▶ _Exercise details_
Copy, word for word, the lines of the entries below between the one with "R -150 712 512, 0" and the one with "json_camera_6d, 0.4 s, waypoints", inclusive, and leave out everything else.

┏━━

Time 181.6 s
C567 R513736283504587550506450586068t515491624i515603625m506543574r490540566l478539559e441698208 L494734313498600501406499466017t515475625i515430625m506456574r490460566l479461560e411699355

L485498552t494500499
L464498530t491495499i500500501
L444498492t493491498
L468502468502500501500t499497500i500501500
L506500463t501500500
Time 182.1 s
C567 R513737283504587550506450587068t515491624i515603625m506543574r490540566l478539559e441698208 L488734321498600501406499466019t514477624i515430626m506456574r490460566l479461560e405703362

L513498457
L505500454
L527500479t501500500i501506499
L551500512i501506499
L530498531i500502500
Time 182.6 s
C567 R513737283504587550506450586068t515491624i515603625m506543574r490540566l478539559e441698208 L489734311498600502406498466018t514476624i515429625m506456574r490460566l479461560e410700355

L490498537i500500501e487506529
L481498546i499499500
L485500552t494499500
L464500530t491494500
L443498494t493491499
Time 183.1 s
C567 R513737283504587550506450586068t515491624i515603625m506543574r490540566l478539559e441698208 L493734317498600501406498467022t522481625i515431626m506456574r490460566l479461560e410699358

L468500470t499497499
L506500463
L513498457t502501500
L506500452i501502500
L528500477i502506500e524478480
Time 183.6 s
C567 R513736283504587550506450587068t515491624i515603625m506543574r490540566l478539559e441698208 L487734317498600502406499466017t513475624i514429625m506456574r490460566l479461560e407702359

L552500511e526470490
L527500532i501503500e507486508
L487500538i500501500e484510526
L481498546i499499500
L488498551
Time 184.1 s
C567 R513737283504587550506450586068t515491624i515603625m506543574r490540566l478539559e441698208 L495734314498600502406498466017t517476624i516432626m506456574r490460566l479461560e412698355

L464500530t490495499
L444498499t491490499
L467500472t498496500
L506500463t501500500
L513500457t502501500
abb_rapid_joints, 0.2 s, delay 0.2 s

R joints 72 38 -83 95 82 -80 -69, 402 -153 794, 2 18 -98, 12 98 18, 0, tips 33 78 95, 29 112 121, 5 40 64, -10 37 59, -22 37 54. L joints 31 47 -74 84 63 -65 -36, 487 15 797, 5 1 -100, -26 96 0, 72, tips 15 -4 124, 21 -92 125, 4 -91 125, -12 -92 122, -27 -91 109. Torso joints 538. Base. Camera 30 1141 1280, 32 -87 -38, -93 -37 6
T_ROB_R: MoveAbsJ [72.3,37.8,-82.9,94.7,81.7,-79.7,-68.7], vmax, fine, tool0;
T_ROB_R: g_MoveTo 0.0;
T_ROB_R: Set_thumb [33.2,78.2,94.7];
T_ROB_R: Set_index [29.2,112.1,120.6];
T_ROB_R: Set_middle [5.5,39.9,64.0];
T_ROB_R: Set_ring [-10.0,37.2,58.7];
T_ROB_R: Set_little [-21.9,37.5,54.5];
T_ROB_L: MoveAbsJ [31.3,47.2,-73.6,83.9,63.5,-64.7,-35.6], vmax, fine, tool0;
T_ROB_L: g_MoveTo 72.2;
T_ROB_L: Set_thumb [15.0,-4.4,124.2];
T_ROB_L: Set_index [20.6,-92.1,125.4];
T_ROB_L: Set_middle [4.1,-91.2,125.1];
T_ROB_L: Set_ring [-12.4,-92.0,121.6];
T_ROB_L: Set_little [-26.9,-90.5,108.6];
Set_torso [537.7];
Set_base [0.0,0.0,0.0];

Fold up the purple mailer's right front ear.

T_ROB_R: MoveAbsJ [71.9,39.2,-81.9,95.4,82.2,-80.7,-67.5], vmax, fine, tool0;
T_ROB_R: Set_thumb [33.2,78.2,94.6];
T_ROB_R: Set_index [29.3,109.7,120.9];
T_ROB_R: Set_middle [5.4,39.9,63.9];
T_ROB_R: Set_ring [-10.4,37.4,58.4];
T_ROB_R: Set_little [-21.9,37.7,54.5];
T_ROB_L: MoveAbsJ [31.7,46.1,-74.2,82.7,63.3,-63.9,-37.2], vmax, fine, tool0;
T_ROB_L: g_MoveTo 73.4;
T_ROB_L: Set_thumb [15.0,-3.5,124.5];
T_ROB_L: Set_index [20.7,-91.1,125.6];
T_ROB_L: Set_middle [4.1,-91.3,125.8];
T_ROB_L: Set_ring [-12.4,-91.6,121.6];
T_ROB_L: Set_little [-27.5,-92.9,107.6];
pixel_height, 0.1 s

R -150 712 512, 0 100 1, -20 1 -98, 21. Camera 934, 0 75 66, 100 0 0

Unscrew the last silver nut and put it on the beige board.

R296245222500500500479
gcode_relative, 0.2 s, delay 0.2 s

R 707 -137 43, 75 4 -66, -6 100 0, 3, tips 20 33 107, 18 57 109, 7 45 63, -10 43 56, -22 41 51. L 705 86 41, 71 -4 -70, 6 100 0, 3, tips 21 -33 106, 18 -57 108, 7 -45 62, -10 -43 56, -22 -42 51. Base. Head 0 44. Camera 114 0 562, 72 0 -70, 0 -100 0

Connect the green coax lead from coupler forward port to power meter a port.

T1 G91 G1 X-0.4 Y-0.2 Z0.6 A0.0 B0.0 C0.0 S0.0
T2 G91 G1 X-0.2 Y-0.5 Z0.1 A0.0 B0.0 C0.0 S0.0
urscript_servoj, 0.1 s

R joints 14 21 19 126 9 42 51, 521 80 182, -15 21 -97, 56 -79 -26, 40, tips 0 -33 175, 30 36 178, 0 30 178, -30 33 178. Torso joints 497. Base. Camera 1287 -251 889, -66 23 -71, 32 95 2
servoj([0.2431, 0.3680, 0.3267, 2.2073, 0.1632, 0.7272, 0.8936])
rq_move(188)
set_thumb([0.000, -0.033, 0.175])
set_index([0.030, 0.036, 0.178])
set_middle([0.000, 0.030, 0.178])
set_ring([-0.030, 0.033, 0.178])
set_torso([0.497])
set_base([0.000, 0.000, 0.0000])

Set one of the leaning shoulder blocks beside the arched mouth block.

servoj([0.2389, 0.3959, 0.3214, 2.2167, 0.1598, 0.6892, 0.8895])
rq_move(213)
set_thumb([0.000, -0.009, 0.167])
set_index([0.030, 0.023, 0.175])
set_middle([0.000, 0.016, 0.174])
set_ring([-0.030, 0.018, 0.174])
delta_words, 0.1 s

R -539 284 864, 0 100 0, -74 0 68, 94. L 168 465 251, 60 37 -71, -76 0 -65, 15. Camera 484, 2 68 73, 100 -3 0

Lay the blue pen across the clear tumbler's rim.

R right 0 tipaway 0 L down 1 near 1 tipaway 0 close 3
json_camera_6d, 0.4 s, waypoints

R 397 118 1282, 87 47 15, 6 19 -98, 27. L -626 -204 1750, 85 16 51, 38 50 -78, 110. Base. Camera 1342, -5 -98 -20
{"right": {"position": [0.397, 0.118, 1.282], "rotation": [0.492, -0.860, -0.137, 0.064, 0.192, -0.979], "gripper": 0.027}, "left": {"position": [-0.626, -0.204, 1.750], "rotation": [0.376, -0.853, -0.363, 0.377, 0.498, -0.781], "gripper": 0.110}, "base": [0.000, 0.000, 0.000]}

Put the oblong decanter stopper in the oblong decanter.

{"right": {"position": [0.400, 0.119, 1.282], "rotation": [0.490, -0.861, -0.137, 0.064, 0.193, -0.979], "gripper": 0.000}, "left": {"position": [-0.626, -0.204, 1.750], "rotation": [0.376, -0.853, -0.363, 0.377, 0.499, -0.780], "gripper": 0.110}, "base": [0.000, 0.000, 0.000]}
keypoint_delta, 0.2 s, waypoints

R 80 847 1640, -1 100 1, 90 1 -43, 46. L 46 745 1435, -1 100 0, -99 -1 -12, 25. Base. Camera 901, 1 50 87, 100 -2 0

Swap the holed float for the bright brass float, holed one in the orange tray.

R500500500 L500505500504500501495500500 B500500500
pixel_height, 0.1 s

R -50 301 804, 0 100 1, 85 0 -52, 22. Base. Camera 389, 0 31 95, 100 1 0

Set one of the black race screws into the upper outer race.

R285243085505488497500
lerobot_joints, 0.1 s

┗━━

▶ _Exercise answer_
R -150 712 512, 0 100 1, -20 1 -98, 21. Camera 934, 0 75 66, 100 0 0

Unscrew the last silver nut and put it on the beige board.

R296245222500500500479
gcode_relative, 0.2 s, delay 0.2 s

R 707 -137 43, 75 4 -66, -6 100 0, 3, tips 20 33 107, 18 57 109, 7 45 63, -10 43 56, -22 41 51. L 705 86 41, 71 -4 -70, 6 100 0, 3, tips 21 -33 106, 18 -57 108, 7 -45 62, -10 -43 56, -22 -42 51. Base. Head 0 44. Camera 114 0 562, 72 0 -70, 0 -100 0

Connect the green coax lead from coupler forward port to power meter a port.

T1 G91 G1 X-0.4 Y-0.2 Z0.6 A0.0 B0.0 C0.0 S0.0
T2 G91 G1 X-0.2 Y-0.5 Z0.1 A0.0 B0.0 C0.0 S0.0
urscript_servoj, 0.1 s

R joints 14 21 19 126 9 42 51, 521 80 182, -15 21 -97, 56 -79 -26, 40, tips 0 -33 175, 30 36 178, 0 30 178, -30 33 178. Torso joints 497. Base. Camera 1287 -251 889, -66 23 -71, 32 95 2
servoj([0.2431, 0.3680, 0.3267, 2.2073, 0.1632, 0.7272, 0.8936])
rq_move(188)
set_thumb([0.000, -0.033, 0.175])
set_index([0.030, 0.036, 0.178])
set_middle([0.000, 0.030, 0.178])
set_ring([-0.030, 0.033, 0.178])
set_torso([0.497])
set_base([0.000, 0.000, 0.0000])

Set one of the leaning shoulder blocks beside the arched mouth block.

servoj([0.2389, 0.3959, 0.3214, 2.2167, 0.1598, 0.6892, 0.8895])
rq_move(213)
set_thumb([0.000, -0.009, 0.167])
set_index([0.030, 0.023, 0.175])
set_middle([0.000, 0.016, 0.174])
set_ring([-0.030, 0.018, 0.174])
delta_words, 0.1 s

R -539 284 864, 0 100 0, -74 0 68, 94. L 168 465 251, 60 37 -71, -76 0 -65, 15. Camera 484, 2 68 73, 100 -3 0

Lay the blue pen across the clear tumbler's rim.

R right 0 tipaway 0 L down 1 near 1 tipaway 0 close 3
json_camera_6d, 0.4 s, waypoints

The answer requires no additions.